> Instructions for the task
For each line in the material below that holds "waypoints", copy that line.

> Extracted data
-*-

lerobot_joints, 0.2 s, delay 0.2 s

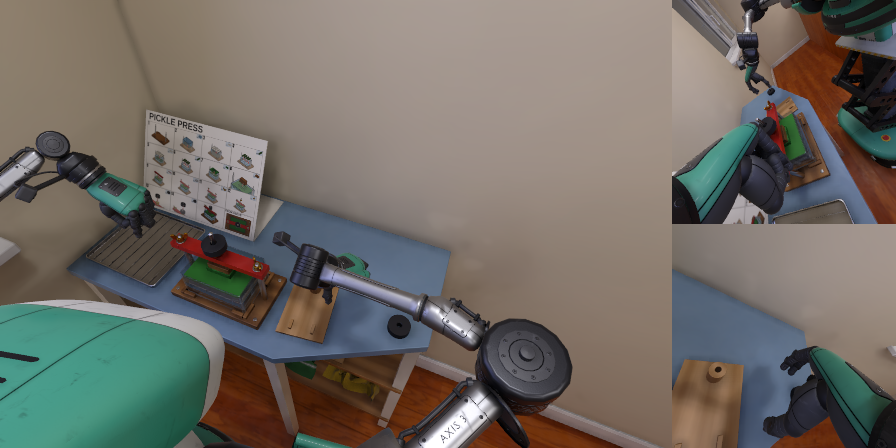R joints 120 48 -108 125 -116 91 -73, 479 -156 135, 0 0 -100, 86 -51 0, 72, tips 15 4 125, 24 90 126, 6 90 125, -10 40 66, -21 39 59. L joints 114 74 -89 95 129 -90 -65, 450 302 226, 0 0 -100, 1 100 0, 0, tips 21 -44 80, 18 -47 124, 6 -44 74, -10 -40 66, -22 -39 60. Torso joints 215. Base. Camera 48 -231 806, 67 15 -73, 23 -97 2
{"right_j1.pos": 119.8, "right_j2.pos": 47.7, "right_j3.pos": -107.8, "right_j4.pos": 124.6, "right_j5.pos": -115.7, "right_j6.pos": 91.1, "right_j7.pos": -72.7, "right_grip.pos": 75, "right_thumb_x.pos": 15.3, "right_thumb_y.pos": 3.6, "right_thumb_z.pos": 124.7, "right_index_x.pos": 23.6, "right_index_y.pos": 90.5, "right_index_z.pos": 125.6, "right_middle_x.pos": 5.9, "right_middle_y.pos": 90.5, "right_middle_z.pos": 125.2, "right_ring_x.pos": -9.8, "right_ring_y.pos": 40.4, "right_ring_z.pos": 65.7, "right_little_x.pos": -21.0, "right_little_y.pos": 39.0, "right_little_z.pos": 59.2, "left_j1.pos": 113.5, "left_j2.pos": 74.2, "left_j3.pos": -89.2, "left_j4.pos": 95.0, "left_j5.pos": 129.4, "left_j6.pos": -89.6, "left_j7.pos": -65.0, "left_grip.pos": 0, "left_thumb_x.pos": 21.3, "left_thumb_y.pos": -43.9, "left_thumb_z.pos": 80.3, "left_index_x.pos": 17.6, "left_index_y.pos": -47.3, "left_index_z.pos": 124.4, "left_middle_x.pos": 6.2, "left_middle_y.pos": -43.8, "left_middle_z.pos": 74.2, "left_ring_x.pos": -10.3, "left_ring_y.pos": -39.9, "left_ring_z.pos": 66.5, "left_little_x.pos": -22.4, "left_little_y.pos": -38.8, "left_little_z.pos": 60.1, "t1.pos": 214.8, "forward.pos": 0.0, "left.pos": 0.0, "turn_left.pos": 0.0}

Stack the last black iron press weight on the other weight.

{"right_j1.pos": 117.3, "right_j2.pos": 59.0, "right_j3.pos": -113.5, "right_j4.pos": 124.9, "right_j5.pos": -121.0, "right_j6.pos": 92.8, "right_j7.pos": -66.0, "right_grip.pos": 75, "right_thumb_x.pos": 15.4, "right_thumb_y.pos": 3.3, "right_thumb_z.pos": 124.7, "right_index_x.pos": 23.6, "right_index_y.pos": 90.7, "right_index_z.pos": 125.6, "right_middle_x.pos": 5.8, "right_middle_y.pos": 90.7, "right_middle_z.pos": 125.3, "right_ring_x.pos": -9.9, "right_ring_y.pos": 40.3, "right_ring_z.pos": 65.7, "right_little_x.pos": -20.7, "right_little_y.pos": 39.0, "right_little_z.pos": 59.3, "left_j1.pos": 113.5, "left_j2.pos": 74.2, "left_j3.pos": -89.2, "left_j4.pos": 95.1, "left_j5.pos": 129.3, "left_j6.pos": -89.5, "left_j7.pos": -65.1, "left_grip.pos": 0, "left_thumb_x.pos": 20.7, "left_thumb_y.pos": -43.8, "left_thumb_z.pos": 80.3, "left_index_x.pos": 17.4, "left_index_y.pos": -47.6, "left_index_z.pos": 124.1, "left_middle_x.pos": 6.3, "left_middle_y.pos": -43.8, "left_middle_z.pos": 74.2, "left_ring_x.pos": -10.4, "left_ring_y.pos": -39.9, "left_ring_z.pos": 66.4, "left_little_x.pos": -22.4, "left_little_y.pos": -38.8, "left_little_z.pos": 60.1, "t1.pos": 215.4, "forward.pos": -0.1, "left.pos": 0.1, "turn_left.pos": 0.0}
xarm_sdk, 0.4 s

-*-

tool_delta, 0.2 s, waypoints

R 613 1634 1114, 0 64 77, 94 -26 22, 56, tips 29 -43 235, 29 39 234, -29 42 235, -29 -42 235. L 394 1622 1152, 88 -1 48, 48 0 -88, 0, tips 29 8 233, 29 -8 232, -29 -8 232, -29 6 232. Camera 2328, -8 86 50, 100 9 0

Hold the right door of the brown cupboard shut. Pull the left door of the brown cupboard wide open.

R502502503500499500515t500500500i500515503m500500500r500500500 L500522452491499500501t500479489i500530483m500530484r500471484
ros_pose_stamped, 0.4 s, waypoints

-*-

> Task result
tool_delta, 0.2 s, waypoints
ros_pose_stamped, 0.4 s, waypoints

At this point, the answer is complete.